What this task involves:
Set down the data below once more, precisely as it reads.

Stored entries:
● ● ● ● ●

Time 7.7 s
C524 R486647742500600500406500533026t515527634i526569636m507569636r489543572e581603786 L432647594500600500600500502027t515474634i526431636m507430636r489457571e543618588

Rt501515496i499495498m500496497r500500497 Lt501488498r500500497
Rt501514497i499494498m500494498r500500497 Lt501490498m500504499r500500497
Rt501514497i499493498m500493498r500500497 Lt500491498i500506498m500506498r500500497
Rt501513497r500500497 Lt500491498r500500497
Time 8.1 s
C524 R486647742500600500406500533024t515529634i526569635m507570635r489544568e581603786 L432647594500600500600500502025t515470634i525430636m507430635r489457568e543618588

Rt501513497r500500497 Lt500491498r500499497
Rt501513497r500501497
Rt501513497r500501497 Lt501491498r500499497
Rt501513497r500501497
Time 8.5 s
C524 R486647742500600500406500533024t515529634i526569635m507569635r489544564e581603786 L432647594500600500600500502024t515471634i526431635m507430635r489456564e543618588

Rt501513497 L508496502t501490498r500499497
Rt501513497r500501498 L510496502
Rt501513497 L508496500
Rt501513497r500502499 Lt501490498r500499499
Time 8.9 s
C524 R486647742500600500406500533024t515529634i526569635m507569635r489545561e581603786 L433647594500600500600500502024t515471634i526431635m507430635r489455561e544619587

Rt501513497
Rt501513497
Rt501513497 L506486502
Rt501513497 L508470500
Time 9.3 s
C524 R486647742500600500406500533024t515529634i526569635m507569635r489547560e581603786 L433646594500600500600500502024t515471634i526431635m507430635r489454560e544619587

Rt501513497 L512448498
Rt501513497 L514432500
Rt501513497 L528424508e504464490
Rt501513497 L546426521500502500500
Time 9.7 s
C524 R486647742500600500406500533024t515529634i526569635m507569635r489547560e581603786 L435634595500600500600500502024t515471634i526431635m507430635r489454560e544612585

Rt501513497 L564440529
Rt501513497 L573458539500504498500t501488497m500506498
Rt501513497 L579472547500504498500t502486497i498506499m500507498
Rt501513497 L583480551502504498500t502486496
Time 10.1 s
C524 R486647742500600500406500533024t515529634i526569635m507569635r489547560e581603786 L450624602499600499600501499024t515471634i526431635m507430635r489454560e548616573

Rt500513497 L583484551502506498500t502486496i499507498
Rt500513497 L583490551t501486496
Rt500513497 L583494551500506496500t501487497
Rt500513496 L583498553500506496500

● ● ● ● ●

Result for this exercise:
Time 7.7 s
C524 R486647742500600500406500533026t515527634i526569636m507569636r489543572e581603786 L432647594500600500600500502027t515474634i526431636m507430636r489457571e543618588

Rt501515496i499495498m500496497r500500497 Lt501488498r500500497
Rt501514497i499494498m500494498r500500497 Lt501490498m500504499r500500497
Rt501514497i499493498m500493498r500500497 Lt500491498i500506498m500506498r500500497
Rt501513497r500500497 Lt500491498r500500497
Time 8.1 s
C524 R486647742500600500406500533024t515529634i526569635m507570635r489544568e581603786 L432647594500600500600500502025t515470634i525430636m507430635r489457568e543618588

Rt501513497r500500497 Lt500491498r500499497
Rt501513497r500501497
Rt501513497r500501497 Lt501491498r500499497
Rt501513497r500501497
Time 8.5 s
C524 R486647742500600500406500533024t515529634i526569635m507569635r489544564e581603786 L432647594500600500600500502024t515471634i526431635m507430635r489456564e543618588

Rt501513497 L508496502t501490498r500499497
Rt501513497r500501498 L510496502
Rt501513497 L508496500
Rt501513497r500502499 Lt501490498r500499499
Time 8.9 s
C524 R486647742500600500406500533024t515529634i526569635m507569635r489545561e581603786 L433647594500600500600500502024t515471634i526431635m507430635r489455561e544619587

Rt501513497
Rt501513497
Rt501513497 L506486502
Rt501513497 L508470500
Time 9.3 s
C524 R486647742500600500406500533024t515529634i526569635m507569635r489547560e581603786 L433646594500600500600500502024t515471634i526431635m507430635r489454560e544619587

Rt501513497 L512448498
Rt501513497 L514432500
Rt501513497 L528424508e504464490
Rt501513497 L546426521500502500500
Time 9.7 s
C524 R486647742500600500406500533024t515529634i526569635m507569635r489547560e581603786 L435634595500600500600500502024t515471634i526431635m507430635r489454560e544612585

Rt501513497 L564440529
Rt501513497 L573458539500504498500t501488497m500506498
Rt501513497 L579472547500504498500t502486497i498506499m500507498
Rt501513497 L583480551502504498500t502486496
Time 10.1 s
C524 R486647742500600500406500533024t515529634i526569635m507569635r489547560e581603786 L450624602499600499600501499024t515471634i526431635m507430635r489454560e548616573

Rt500513497 L583484551502506498500t502486496i499507498
Rt500513497 L583490551t501486496
Rt500513497 L583494551500506496500t501487497
Rt500513496 L583498553500506496500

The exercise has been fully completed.